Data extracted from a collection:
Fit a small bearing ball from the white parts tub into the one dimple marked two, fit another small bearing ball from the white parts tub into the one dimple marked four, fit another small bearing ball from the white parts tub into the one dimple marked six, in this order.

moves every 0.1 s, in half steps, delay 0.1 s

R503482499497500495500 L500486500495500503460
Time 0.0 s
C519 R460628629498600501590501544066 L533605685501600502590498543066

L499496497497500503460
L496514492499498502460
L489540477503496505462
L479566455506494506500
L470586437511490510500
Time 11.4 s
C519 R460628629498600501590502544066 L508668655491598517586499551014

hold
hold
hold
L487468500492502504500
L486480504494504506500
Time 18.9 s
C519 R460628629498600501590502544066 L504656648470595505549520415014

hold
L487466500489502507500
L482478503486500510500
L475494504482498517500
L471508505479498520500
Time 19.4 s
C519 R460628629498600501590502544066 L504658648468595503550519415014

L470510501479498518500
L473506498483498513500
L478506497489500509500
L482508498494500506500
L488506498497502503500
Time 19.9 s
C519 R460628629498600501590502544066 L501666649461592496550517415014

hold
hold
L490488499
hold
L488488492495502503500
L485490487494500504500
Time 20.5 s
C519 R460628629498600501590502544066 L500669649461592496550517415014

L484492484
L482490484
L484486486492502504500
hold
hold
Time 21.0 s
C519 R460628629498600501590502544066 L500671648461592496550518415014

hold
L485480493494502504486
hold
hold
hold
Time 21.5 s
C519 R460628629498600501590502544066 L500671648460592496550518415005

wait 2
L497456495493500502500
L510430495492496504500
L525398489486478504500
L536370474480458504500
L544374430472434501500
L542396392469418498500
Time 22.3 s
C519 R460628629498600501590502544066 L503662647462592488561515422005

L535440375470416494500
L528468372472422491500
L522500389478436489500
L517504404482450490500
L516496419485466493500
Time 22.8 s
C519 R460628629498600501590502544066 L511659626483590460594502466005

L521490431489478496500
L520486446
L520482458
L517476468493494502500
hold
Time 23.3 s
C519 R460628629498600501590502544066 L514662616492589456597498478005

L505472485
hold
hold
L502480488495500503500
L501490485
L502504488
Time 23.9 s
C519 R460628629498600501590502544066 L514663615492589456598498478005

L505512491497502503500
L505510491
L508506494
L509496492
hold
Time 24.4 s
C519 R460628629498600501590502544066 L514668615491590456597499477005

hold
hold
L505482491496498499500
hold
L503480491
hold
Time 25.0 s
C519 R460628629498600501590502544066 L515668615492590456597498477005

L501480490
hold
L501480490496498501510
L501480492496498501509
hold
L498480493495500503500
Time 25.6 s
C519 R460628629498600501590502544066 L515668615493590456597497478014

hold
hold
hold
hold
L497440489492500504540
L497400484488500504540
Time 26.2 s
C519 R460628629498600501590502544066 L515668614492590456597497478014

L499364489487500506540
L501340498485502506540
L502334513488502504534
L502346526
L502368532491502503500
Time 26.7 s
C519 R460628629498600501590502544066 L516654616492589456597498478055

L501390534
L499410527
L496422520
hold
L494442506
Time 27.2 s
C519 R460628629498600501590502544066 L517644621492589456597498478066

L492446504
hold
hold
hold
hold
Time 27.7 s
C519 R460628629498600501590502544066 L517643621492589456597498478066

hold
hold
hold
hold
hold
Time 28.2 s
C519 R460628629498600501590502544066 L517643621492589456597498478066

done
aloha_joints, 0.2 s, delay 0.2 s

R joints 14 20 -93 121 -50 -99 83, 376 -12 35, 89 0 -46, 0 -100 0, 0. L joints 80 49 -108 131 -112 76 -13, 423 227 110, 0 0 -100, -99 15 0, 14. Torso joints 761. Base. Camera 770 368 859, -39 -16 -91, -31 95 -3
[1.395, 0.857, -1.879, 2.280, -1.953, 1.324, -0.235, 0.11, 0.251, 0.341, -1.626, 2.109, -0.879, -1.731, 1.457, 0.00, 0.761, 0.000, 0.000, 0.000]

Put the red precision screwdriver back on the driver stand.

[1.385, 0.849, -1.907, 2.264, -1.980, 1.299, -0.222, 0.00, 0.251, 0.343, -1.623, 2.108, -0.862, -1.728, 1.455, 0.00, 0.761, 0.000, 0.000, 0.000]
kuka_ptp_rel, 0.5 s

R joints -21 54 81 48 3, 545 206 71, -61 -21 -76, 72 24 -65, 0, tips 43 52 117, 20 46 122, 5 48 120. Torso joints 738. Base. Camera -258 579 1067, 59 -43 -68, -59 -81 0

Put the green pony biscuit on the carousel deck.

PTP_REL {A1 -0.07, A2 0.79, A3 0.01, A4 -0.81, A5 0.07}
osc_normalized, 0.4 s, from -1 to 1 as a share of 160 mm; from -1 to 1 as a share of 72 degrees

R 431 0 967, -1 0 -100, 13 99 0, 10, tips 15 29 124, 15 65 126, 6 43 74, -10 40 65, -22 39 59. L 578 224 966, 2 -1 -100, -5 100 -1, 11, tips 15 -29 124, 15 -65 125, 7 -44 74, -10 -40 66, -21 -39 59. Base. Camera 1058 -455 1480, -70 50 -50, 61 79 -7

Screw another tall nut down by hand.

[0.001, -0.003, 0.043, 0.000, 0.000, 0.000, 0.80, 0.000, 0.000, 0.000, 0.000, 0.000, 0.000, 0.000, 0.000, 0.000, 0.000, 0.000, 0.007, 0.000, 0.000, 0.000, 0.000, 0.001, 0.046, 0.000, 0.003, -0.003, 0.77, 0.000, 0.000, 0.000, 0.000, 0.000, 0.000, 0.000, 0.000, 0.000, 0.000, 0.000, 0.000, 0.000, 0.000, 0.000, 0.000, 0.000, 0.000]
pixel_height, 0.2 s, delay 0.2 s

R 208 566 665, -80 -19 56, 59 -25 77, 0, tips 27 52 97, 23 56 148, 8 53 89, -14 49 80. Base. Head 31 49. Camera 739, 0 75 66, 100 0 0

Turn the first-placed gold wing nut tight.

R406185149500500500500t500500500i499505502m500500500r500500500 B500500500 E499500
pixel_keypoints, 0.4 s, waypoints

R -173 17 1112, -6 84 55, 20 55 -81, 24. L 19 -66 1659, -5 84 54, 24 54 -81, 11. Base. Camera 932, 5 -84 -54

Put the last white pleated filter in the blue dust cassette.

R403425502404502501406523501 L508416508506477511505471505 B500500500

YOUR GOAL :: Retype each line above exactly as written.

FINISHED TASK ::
Fit a small bearing ball from the white parts tub into the one dimple marked two, fit another small bearing ball from the white parts tub into the one dimple marked four, fit another small bearing ball from the white parts tub into the one dimple marked six, in this order.

moves every 0.1 s, in half steps, delay 0.1 s

R503482499497500495500 L500486500495500503460
Time 0.0 s
C519 R460628629498600501590501544066 L533605685501600502590498543066

L499496497497500503460
L496514492499498502460
L489540477503496505462
L479566455506494506500
L470586437511490510500
Time 11.4 s
C519 R460628629498600501590502544066 L508668655491598517586499551014

hold
hold
hold
L487468500492502504500
L486480504494504506500
Time 18.9 s
C519 R460628629498600501590502544066 L504656648470595505549520415014

hold
L487466500489502507500
L482478503486500510500
L475494504482498517500
L471508505479498520500
Time 19.4 s
C519 R460628629498600501590502544066 L504658648468595503550519415014

L470510501479498518500
L473506498483498513500
L478506497489500509500
L482508498494500506500
L488506498497502503500
Time 19.9 s
C519 R460628629498600501590502544066 L501666649461592496550517415014

hold
hold
L490488499
hold
L488488492495502503500
L485490487494500504500
Time 20.5 s
C519 R460628629498600501590502544066 L500669649461592496550517415014

L484492484
L482490484
L484486486492502504500
hold
hold
Time 21.0 s
C519 R460628629498600501590502544066 L500671648461592496550518415014

hold
L485480493494502504486
hold
hold
hold
Time 21.5 s
C519 R460628629498600501590502544066 L500671648460592496550518415005

wait 2
L497456495493500502500
L510430495492496504500
L525398489486478504500
L536370474480458504500
L544374430472434501500
L542396392469418498500
Time 22.3 s
C519 R460628629498600501590502544066 L503662647462592488561515422005

L535440375470416494500
L528468372472422491500
L522500389478436489500
L517504404482450490500
L516496419485466493500
Time 22.8 s
C519 R460628629498600501590502544066 L511659626483590460594502466005

L521490431489478496500
L520486446
L520482458
L517476468493494502500
hold
Time 23.3 s
C519 R460628629498600501590502544066 L514662616492589456597498478005

L505472485
hold
hold
L502480488495500503500
L501490485
L502504488
Time 23.9 s
C519 R460628629498600501590502544066 L514663615492589456598498478005

L505512491497502503500
L505510491
L508506494
L509496492
hold
Time 24.4 s
C519 R460628629498600501590502544066 L514668615491590456597499477005

hold
hold
L505482491496498499500
hold
L503480491
hold
Time 25.0 s
C519 R460628629498600501590502544066 L515668615492590456597498477005

L501480490
hold
L501480490496498501510
L501480492496498501509
hold
L498480493495500503500
Time 25.6 s
C519 R460628629498600501590502544066 L515668615493590456597497478014

hold
hold
hold
hold
L497440489492500504540
L497400484488500504540
Time 26.2 s
C519 R460628629498600501590502544066 L515668614492590456597497478014

L499364489487500506540
L501340498485502506540
L502334513488502504534
L502346526
L502368532491502503500
Time 26.7 s
C519 R460628629498600501590502544066 L516654616492589456597498478055

L501390534
L499410527
L496422520
hold
L494442506
Time 27.2 s
C519 R460628629498600501590502544066 L517644621492589456597498478066

L492446504
hold
hold
hold
hold
Time 27.7 s
C519 R460628629498600501590502544066 L517643621492589456597498478066

hold
hold
hold
hold
hold
Time 28.2 s
C519 R460628629498600501590502544066 L517643621492589456597498478066

done
aloha_joints, 0.2 s, delay 0.2 s

R joints 14 20 -93 121 -50 -99 83, 376 -12 35, 89 0 -46, 0 -100 0, 0. L joints 80 49 -108 131 -112 76 -13, 423 227 110, 0 0 -100, -99 15 0, 14. Torso joints 761. Base. Camera 770 368 859, -39 -16 -91, -31 95 -3
[1.395, 0.857, -1.879, 2.280, -1.953, 1.324, -0.235, 0.11, 0.251, 0.341, -1.626, 2.109, -0.879, -1.731, 1.457, 0.00, 0.761, 0.000, 0.000, 0.000]

Put the red precision screwdriver back on the driver stand.

[1.385, 0.849, -1.907, 2.264, -1.980, 1.299, -0.222, 0.00, 0.251, 0.343, -1.623, 2.108, -0.862, -1.728, 1.455, 0.00, 0.761, 0.000, 0.000, 0.000]
kuka_ptp_rel, 0.5 s

R joints -21 54 81 48 3, 545 206 71, -61 -21 -76, 72 24 -65, 0, tips 43 52 117, 20 46 122, 5 48 120. Torso joints 738. Base. Camera -258 579 1067, 59 -43 -68, -59 -81 0

Put the green pony biscuit on the carousel deck.

PTP_REL {A1 -0.07, A2 0.79, A3 0.01, A4 -0.81, A5 0.07}
osc_normalized, 0.4 s, from -1 to 1 as a share of 160 mm; from -1 to 1 as a share of 72 degrees

R 431 0 967, -1 0 -100, 13 99 0, 10, tips 15 29 124, 15 65 126, 6 43 74, -10 40 65, -22 39 59. L 578 224 966, 2 -1 -100, -5 100 -1, 11, tips 15 -29 124, 15 -65 125, 7 -44 74, -10 -40 66, -21 -39 59. Base. Camera 1058 -455 1480, -70 50 -50, 61 79 -7

Screw another tall nut down by hand.

[0.001, -0.003, 0.043, 0.000, 0.000, 0.000, 0.80, 0.000, 0.000, 0.000, 0.000, 0.000, 0.000, 0.000, 0.000, 0.000, 0.000, 0.000, 0.007, 0.000, 0.000, 0.000, 0.000, 0.001, 0.046, 0.000, 0.003, -0.003, 0.77, 0.000, 0.000, 0.000, 0.000, 0.000, 0.000, 0.000, 0.000, 0.000, 0.000, 0.000, 0.000, 0.000, 0.000, 0.000, 0.000, 0.000, 0.000]
pixel_height, 0.2 s, delay 0.2 s

R 208 566 665, -80 -19 56, 59 -25 77, 0, tips 27 52 97, 23 56 148, 8 53 89, -14 49 80. Base. Head 31 49. Camera 739, 0 75 66, 100 0 0

Turn the first-placed gold wing nut tight.

R406185149500500500500t500500500i499505502m500500500r500500500 B500500500 E499500
pixel_keypoints, 0.4 s, waypoints

R -173 17 1112, -6 84 55, 20 55 -81, 24. L 19 -66 1659, -5 84 54, 24 54 -81, 11. Base. Camera 932, 5 -84 -54

Put the last white pleated filter in the blue dust cassette.

R403425502404502501406523501 L508416508506477511505471505 B500500500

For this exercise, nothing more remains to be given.